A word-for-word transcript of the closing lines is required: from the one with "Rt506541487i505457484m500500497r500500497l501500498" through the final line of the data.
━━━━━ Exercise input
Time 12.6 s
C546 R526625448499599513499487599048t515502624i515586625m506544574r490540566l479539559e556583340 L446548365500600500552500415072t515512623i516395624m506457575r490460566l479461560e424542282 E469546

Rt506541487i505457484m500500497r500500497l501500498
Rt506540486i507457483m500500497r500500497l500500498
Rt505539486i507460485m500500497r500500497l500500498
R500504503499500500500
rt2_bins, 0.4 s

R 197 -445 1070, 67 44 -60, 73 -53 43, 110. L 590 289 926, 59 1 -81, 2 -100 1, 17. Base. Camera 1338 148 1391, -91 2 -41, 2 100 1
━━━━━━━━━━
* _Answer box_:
Rt506541487i505457484m500500497r500500497l501500498
Rt506540486i507457483m500500497r500500497l500500498
Rt505539486i507460485m500500497r500500497l500500498
R500504503499500500500
rt2_bins, 0.4 s

R 197 -445 1070, 67 44 -60, 73 -53 43, 110. L 590 289 926, 59 1 -81, 2 -100 1, 17. Base. Camera 1338 148 1391, -91 2 -41, 2 100 1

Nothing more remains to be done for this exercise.